On 08/28/2015 09:38 AM, akuster wrote:
> Saul,
>
> This isn't applying for me. what commits in Dizzy does this depend on?
>
> I rebased my branch on both dizzy and dizzy-next and get the same errors.
>
>
> URL:http://patches.openembedded.org/patch/101957/mbox/ [9582] ->
> "pw-am-101957.patch" [1]
> Applying: cooker: properly fix bitbake.lock handling
> error: bin/bitbake: does not exist in index
> error: lib/bb/cooker.py: does not exist in index
> error: lib/bb/tinfoil.py: does not exist in index
> error: lib/bb/ui/knotty.py: does not exist in index
> error: lib/bb/utils.py: does not exist in index
> Patch failed at 0001 cooker: properly fix bitbake.lock handling
>
>
> Am I doing something wrong?
>
Yeah, this applies to bitbake and then RP will merge it with your 
oe-core based patches to create a poky base.  I have this patch in my 
poky-contrib/sgw/dizzy branch.

Sau!

> - armin
>
>
> On 08/28/2015 09:08 AM, Saul Wold wrote:
>> From: Richard Purdie <richard.purdie@linuxfoundation.org>
>>
>> If the PR server or indeed any other child process takes some time to
>> exit (which it sometimes does when saving its database), it can end up
>> holding bitbake.lock after the UI exits, which led to errors if you ran
>> bitbake commands successively - we saw this when running the PR server
>> oe-selftest tests in OE-Core. The recent attempt to fix this wasn't
>> quite right and ended up breaking memory resident bitbake. This time we
>> close the lock file when cooker shuts down (inside the UI process)

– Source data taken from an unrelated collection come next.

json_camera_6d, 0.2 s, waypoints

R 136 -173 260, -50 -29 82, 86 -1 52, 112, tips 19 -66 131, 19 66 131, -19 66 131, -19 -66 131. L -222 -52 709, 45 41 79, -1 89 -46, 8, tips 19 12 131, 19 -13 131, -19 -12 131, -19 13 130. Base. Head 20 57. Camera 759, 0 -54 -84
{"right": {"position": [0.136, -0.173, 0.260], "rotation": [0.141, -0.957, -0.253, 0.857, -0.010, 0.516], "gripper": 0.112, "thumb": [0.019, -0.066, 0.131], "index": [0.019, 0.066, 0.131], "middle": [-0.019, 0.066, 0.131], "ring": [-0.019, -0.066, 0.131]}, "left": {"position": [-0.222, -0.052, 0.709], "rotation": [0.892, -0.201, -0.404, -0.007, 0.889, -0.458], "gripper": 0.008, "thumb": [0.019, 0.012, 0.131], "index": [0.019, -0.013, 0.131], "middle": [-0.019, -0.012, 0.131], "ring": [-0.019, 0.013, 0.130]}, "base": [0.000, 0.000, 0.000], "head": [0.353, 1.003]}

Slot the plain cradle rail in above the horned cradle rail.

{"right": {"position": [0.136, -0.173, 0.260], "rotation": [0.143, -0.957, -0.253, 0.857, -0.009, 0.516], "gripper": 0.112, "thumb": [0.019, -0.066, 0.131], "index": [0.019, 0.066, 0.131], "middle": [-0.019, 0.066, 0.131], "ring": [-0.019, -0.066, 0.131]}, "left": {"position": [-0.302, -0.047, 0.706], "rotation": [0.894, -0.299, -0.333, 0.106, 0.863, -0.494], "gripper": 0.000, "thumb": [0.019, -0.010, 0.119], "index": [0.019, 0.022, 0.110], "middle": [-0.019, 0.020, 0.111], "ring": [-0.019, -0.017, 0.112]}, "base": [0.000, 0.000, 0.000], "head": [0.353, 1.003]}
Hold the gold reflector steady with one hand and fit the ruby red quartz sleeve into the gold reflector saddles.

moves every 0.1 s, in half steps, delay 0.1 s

>> instead of unlocking it, and this is done in the cooker code rather than
>> the actual UI code so it doesn't matter which UI is in use. Additionally
>> we report that we're waiting for the lock to be released, using lsof or
>> fuser if available to list the processes with the lock open.
>>
>> The 'magic' in the locking is due to all spawned subprocesses of bitbake
>> holding an open file descriptor to the bitbake.lock. It is automatically
>> unlocked when all those fds close the file (as all the processes terminate).

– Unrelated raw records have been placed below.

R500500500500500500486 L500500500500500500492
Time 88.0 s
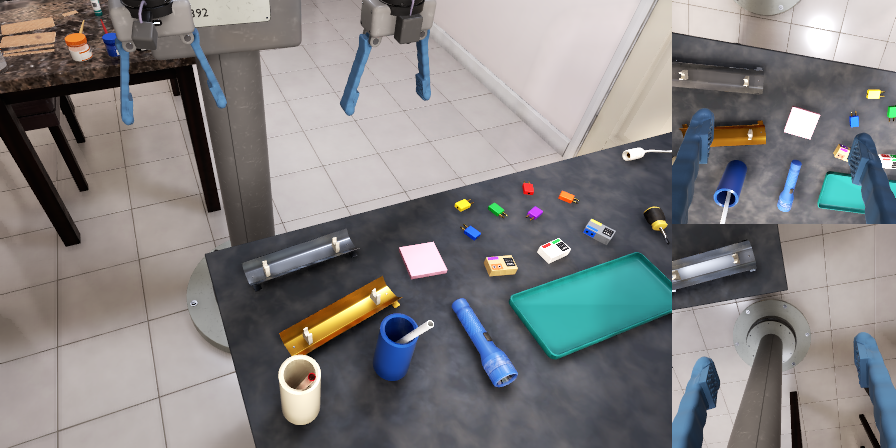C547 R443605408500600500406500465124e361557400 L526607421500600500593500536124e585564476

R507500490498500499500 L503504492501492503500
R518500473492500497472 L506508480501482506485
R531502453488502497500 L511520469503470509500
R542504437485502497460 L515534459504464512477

>> We close the UI copy of the lock explicitly, then close the server process
>> copy, any remaining open copy is therefore some proess exiting.
>>
>> (The reproducer for the problem is to set PRSERV_HOST = "localhost:0"
>> and add a call to time.sleep(20) after self.server_close() in
>> lib/prserv/serv.py, then run "bitbake -p; bitbake -p" ).
>>
>> Cleanup work done by Paul Eggleton <paul.eggleton@linux.intel.com>.
>>
>> This reverts bitbake commit 69ecd15aece54753154950c55d7af42f85ad8606 and
>> e97a9f1528d77503b5c93e48e3de9933fbb9f3cd.
>>
>> Signed-off-by: Paul Eggleton <paul.eggleton@linux.intel.com>
>> Signed-off-by: Richard Purdie <richard.purdie@linuxfoundation.org>
>> (cherry picked from commit a29780bd43f74b7326fe788dbd65177b86806fcf)
>>
>> [sgw - added cooker.lock.close() to bin/bitbake as we don't use main.py in 1.24]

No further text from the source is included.